**Applications of Network Flow**

**Circulation with Demands**

**Given:**

**-**Graph $G(V,E)$

- Capacities on the edges

- Demands for each vertex ${d_v}$ such that

- $d_v > 0 \implies$ Net flow into vertex (Source)

- $d_v < 0 \implies$ Net flow out of vertex (Sink)

- $d_v = 0 \implies$ Inflow equals outflow (Normal Node)

**Definition: Circulation**

Circulation is a function $f: E \rightarrow \mathbb{R}^+$ which satisfies the following

- Bounded by capacity: $f(e) \leq c(e)$

- Conservation condition: $f^{in}(v) - f^{out}(v) = d_v$

**Lemma: Necessary condition for Feasible circulation $\rightarrow \sum_v d_v = 0$**

**Proof:**

\begin{align}

\sum_v d_v & = \sum_v f^{in}(v) - f^{out}(v) \\

& = \sum_v f^{in}(v) - \sum_v f^{out}(v) \\

& = 0

\end{align}

Since flow on every edge appears twice once as inflow on a vertex and other time as outflow on the other vertex on that edge.

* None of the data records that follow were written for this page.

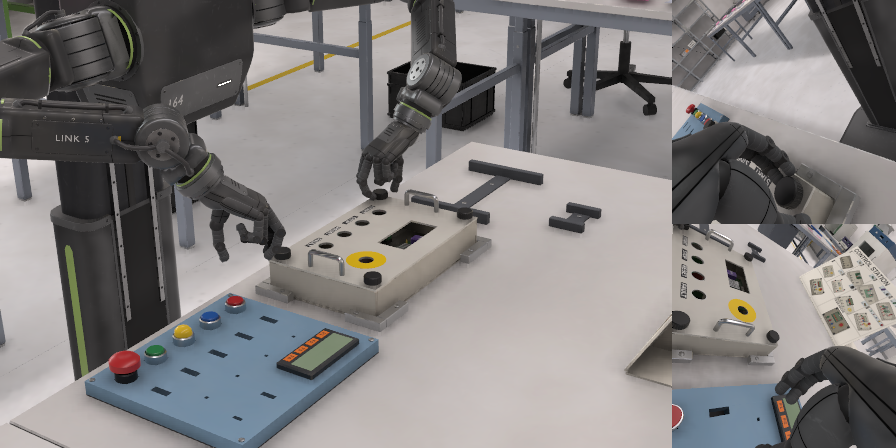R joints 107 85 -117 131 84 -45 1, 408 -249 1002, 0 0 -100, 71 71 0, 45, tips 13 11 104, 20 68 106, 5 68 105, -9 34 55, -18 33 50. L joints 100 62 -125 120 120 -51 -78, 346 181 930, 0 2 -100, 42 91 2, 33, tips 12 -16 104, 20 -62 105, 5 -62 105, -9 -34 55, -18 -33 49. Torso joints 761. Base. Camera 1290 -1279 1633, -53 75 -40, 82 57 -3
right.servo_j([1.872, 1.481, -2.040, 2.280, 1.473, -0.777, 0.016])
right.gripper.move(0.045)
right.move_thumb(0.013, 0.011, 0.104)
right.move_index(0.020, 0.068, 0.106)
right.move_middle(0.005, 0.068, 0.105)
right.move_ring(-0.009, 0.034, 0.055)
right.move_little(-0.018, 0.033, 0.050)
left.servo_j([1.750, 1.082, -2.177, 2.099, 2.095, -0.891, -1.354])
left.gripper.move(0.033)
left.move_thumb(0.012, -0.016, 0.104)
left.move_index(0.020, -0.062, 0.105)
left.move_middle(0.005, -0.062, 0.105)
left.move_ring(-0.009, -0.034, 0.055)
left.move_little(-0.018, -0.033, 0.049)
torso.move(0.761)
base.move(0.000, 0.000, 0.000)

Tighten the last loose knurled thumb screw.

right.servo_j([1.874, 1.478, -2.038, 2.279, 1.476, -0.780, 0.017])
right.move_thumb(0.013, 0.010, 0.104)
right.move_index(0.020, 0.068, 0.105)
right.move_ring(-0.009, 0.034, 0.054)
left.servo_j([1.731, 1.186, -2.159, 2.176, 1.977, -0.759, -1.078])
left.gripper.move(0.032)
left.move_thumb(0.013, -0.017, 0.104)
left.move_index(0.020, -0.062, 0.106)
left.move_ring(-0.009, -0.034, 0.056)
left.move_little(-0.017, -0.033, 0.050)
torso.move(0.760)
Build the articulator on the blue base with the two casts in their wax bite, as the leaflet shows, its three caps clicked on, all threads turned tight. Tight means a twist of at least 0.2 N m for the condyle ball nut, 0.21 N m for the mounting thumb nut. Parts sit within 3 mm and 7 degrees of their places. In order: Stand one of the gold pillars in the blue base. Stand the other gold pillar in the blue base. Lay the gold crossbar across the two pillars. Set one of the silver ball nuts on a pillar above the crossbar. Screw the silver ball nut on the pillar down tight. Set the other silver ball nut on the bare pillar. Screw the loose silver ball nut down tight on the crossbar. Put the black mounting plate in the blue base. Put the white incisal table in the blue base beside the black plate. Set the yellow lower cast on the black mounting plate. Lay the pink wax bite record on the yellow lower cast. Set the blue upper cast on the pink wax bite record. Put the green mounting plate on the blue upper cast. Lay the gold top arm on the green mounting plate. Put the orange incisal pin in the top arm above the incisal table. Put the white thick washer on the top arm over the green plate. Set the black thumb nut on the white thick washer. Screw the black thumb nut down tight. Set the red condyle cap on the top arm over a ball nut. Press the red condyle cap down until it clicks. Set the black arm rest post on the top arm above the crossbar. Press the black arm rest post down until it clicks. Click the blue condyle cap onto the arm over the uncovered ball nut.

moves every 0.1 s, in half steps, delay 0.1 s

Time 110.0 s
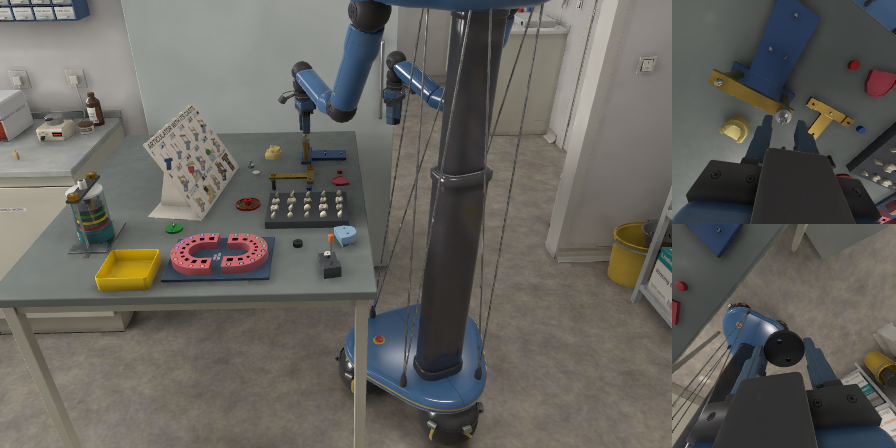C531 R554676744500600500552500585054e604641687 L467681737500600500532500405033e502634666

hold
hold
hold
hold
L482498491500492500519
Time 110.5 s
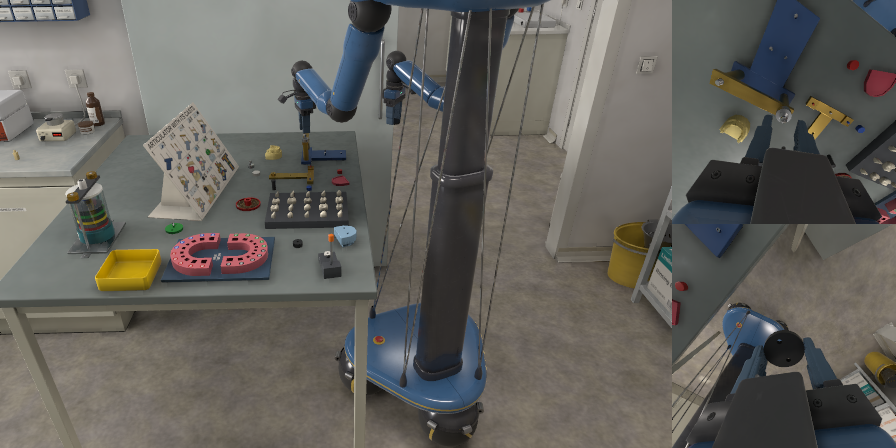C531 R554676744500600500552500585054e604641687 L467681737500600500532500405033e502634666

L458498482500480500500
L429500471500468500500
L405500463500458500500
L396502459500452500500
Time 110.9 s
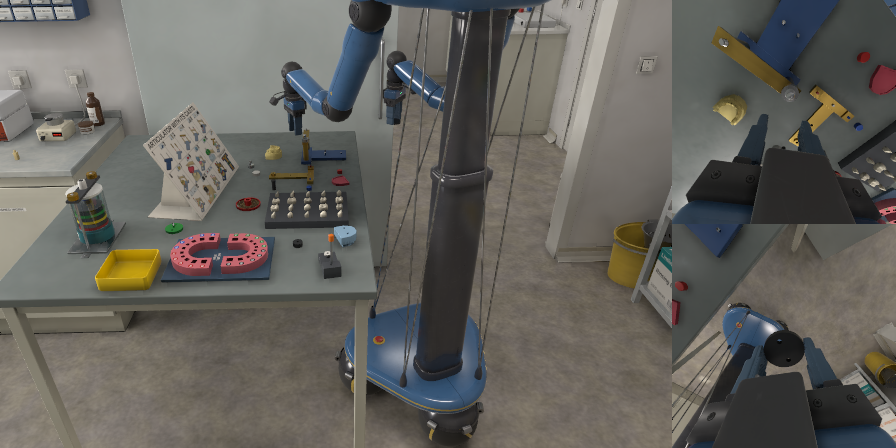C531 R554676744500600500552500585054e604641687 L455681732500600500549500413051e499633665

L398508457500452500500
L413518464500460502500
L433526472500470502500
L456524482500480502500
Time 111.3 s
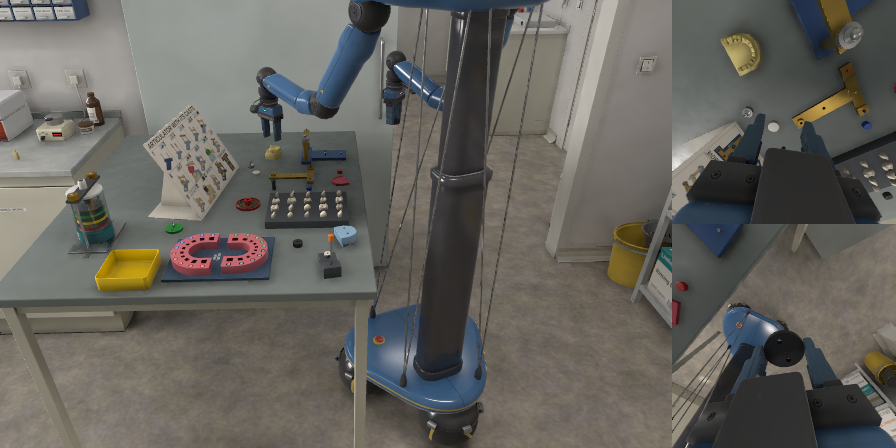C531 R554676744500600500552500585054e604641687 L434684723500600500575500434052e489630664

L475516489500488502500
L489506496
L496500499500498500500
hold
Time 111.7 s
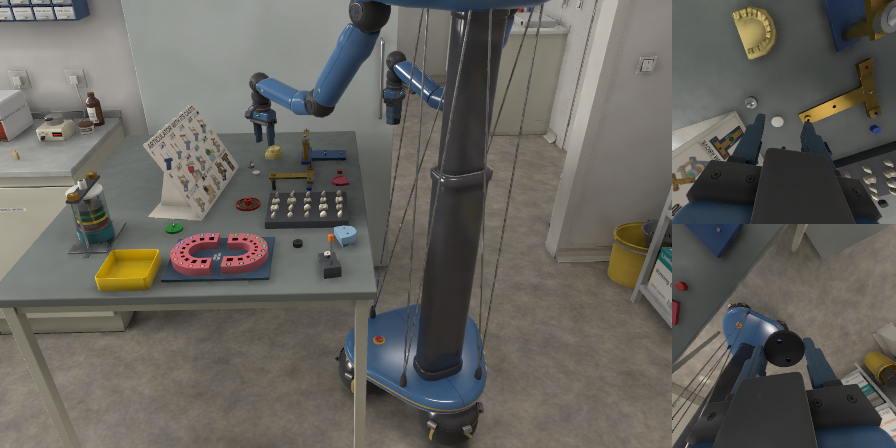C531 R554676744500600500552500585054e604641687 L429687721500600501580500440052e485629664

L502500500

In other words, there is a feasible solution only if $D = \sum_{v>0}d_v = \sum_{v<0} {- d_v}$

**Algorithm: Finding Circulation**

- Check necessity condition

- Connect all vertices with $d_v < 0$ to a super source via edges with capacity $-d_v$

- Connect all vertices with $d_v > 0$ to a super source via edges with capacity $d_v$

- On this flow network $H$, compute max-flow

- If flow value is $D$, then we have a valid circulation

- Else, circulation is infeasible

**Correctness:**

If there is a valid circulation in $G$, then in $H$ there is a $s-t$ max flow with value $D$ obtained by pushing full capacities from source to the vertices with negative demand.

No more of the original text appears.